Part of the solution will be good DoD policies with sensible defaults and better controls over end devices. But clamping down on the type and amount of data that can legally be collected and sold must be part of the solution.
Watch James Wilson and Tom Uren discuss this edition of the newsletter:
Three Reasons to Be Cheerful This Week:
- Microsoft ditches SMS MFA: Microsoft is removing SMS as an authentication and account recovery option for personal accounts. The company said that SMS-based authentication was one of the most targeted vectors for account takeover and subverting it was now a leading source of fraud. Users will be prompted to create a passkey when signing in. Risky Bulletin has further coverage.
- Glassworm botnet disruption: CrowdStrike, in collaboration with Google and the Shadowserver foundation have taken down the botnet. Glassworm was a self-propagating, credential-stealing botnet that targeted developers and spread by malicious software packages. The disruption effort targeted the four different command and control channels that Glassroom used which involved the Solana blockchain, BitTorrent, the Google calendar service and VPS hosted infrastructure. The Register has further coverage.

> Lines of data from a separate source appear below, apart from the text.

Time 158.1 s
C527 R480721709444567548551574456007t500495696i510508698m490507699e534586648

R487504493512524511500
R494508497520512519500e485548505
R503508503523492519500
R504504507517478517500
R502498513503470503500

- IBM announces USD$5 billion for open source software: IBM has announced an effort to find and fix vulnerabilities in open source software that it is calling Project Lightwell. It says the effort will involve 20,000 engineers assisted by AI tools.
Sponsor Section
In this Risky Business sponsor interview, Casey Ellis chats with Truffle Security’s founder and CEO Dylan Ayrey about the recent CISA secrets leak. Days after Brian Krebs ran the story, plenty of the exposed credentials were still live, including an admin-level GitHub app key with full rights over CISA’s org.
Risky Biz Talks
You can find the audio edition of this newsletter and other fine podcasts and interviews in the Risky Biz News feed (RSS, iTunes or Spotify).
In our last "Between Two Nerds" discussion Tom Uren and The Grugq talk about the ways in which intelligence agencies are like cults.
Or watch it on YouTube!
From Risky Bulletin:
A tenth of all new domains last year were malicious: One in every ten new domains registered in 2025 were linked to malicious activity and were eventually added to one or more cybersecurity blocklists.

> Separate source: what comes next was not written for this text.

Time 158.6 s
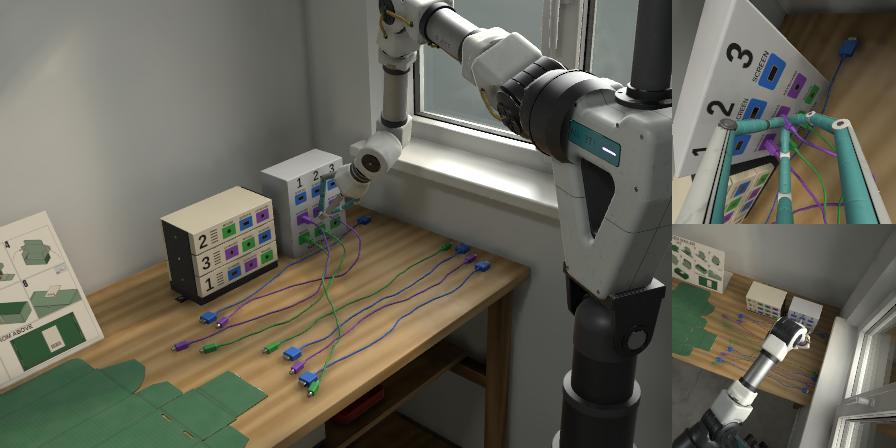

A total of 84,961,989 domains were created last year and 8,496,811 were later added to a blocklist, according to an Interisle report published on Monday.
Researchers believe the actual number of malicious domains may be double that, at around 16.8 million, with new domains expected to be blacklisted once they are deployed in operations in the wild later on.
[more on Risky Bulletin]
Russia greatly expands SORM surveillance requirements: The Russian government has greatly expanded the amount of personal and technical data that mobile operators and internet service providers must collect from their customers and share with state authorities.
This data collection is part of a surveillance system used in Russia named SORM, which stands for the System for Operative Investigative Activities. SORM works through special equipment installed at local telcos that collects data on the company's traffic and uploads it to a government database where the police and intelligence services can query it for their investigations.
Over the years as networking equipment has become more powerful, SORM has been slowly updated with new collection rules that telcos must comply with or face a fine.
[more on Risky Bulletin]
Dutch police take down giant botnet of 17 million devices: Dutch authorities have conducted one of the largest-ever malware disruptions and took down a botnet that infected more than 17 million devices across the world.
The botnet was made up of computers, tablets, and smartphones that had been used to send out spam emails, phishing lures, and carry out DDoS attacks.
Dutch Police and the country's national cybersecurity agency seized more than 200 servers at a local provider, servers that had been used to grow and control the botnet.